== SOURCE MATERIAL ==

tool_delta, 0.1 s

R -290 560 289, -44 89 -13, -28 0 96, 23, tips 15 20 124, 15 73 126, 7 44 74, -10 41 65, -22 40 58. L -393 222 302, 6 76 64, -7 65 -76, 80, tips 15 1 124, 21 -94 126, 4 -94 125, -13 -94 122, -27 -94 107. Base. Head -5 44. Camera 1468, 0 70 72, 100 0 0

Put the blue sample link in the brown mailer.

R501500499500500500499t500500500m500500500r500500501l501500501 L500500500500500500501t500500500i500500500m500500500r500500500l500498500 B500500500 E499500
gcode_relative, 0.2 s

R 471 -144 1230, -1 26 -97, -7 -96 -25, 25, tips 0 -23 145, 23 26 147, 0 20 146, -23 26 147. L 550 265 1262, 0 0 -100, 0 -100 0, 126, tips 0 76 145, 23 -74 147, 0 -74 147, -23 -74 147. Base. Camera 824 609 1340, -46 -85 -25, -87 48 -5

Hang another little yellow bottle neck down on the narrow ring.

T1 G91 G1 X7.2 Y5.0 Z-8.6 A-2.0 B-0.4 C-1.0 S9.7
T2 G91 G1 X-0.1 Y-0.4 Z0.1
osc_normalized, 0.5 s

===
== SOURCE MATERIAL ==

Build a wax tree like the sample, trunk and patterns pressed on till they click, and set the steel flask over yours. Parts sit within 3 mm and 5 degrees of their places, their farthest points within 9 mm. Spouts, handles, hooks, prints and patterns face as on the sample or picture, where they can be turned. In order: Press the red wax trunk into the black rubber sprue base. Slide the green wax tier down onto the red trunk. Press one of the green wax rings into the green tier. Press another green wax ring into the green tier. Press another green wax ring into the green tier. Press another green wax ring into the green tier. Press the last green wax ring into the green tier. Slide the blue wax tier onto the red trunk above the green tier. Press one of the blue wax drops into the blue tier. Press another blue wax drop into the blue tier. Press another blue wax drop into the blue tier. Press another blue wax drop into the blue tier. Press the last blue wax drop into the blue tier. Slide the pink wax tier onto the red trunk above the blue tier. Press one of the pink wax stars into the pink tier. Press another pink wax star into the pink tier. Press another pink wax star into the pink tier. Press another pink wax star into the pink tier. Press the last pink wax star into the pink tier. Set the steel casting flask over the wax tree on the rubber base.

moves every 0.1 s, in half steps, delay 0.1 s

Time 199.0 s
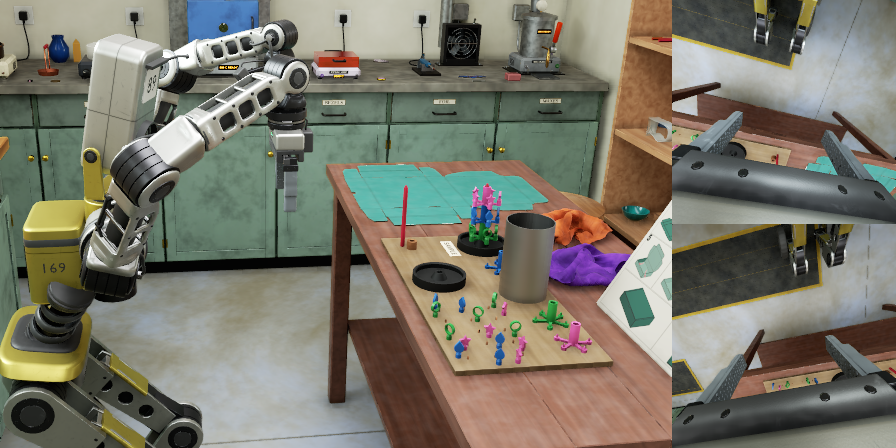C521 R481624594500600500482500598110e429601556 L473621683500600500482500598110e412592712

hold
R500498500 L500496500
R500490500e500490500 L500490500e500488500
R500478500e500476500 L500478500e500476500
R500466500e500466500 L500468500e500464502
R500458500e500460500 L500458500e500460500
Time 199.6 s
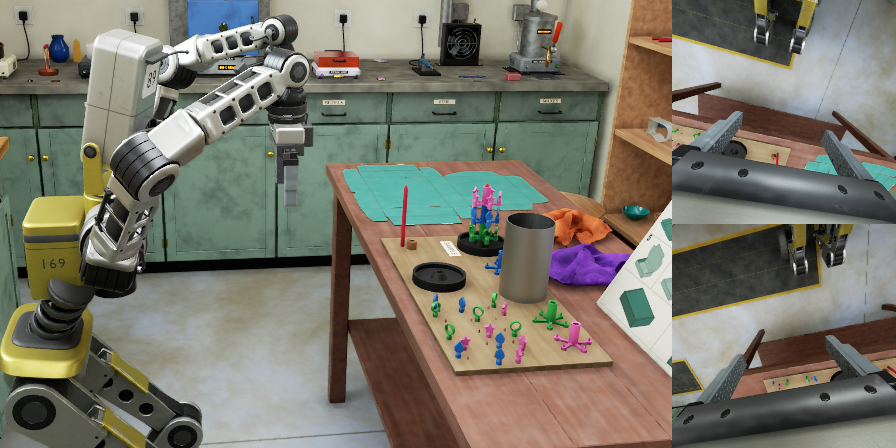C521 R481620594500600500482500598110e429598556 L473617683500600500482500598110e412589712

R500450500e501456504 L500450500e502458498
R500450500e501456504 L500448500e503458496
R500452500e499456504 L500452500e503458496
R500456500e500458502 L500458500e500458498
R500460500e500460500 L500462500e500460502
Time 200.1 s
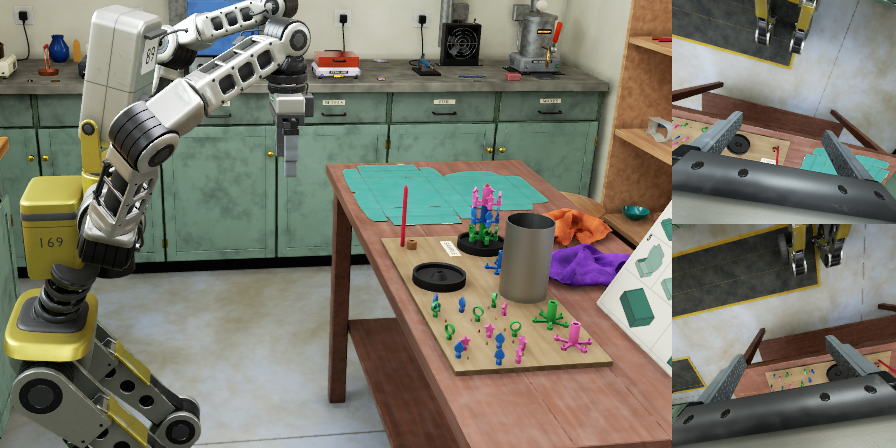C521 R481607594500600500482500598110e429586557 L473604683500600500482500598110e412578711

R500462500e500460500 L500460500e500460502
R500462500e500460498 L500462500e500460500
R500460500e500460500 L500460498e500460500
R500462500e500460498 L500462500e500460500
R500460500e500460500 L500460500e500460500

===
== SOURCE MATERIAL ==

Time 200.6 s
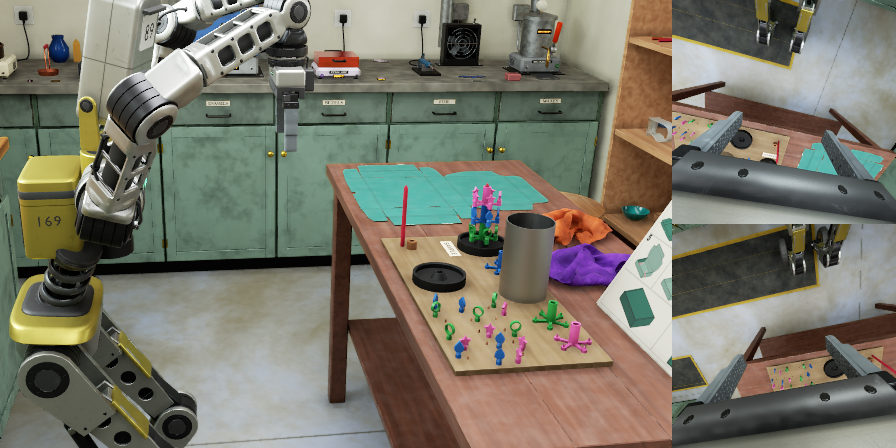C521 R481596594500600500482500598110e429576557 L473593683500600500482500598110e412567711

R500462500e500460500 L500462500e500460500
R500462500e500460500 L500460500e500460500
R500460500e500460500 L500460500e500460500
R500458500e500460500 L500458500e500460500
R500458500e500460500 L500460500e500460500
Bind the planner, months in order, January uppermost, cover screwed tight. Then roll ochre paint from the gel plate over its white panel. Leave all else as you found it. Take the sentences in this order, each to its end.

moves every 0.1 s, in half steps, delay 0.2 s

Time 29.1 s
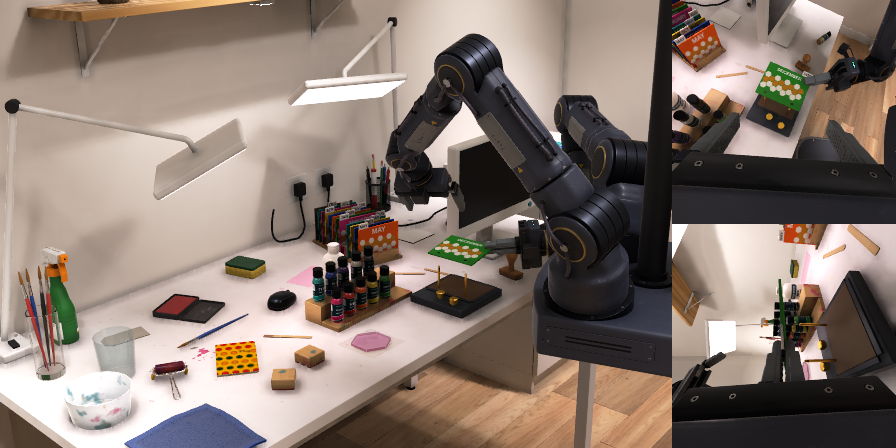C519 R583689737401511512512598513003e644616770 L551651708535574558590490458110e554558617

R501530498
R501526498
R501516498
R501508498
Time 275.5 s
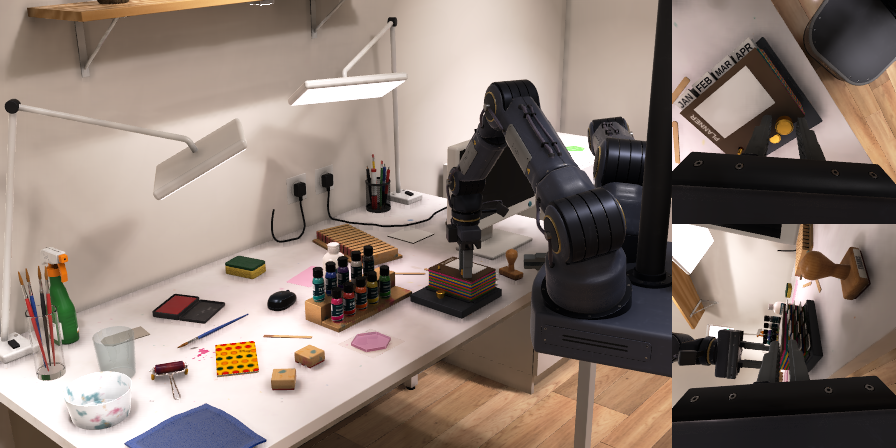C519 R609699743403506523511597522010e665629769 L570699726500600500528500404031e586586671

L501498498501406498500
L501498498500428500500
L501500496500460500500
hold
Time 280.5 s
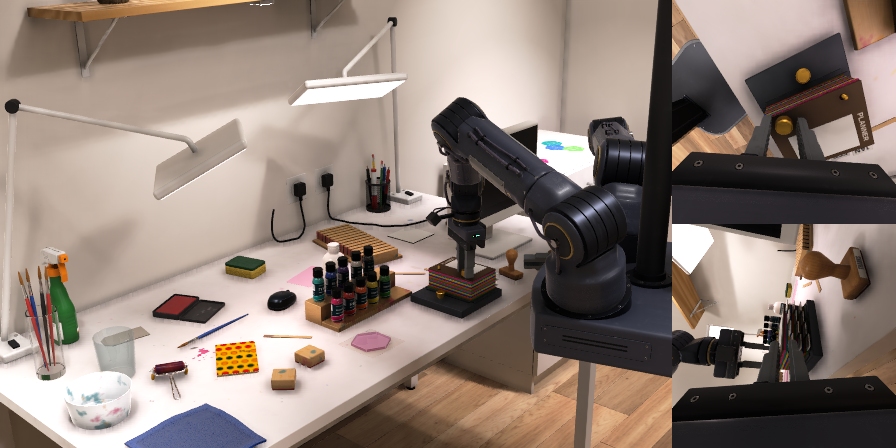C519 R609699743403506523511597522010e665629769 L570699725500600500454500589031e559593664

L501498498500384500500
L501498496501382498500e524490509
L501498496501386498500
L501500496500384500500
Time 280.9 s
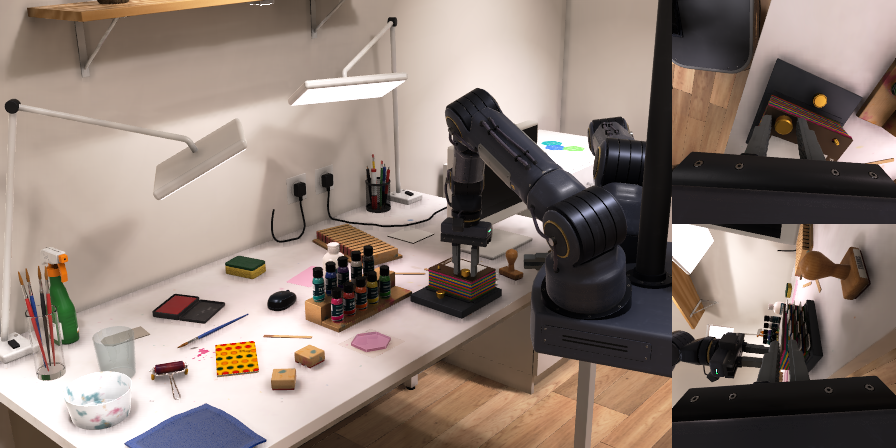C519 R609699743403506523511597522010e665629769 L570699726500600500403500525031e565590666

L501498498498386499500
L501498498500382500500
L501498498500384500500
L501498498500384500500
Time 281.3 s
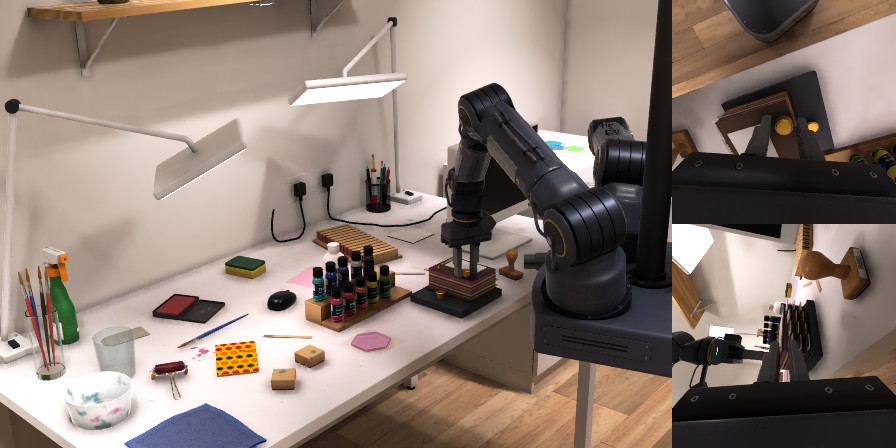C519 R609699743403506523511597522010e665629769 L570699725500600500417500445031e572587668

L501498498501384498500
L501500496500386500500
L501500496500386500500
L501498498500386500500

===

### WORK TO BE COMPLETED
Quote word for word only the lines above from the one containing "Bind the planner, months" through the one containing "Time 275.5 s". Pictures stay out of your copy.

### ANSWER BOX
Bind the planner, months in order, January uppermost, cover screwed tight. Then roll ochre paint from the gel plate over its white panel. Leave all else as you found it. Take the sentences in this order, each to its end.

moves every 0.1 s, in half steps, delay 0.2 s

Time 29.1 s
C519 R583689737401511512512598513003e644616770 L551651708535574558590490458110e554558617

R501530498
R501526498
R501516498
R501508498
Time 275.5 s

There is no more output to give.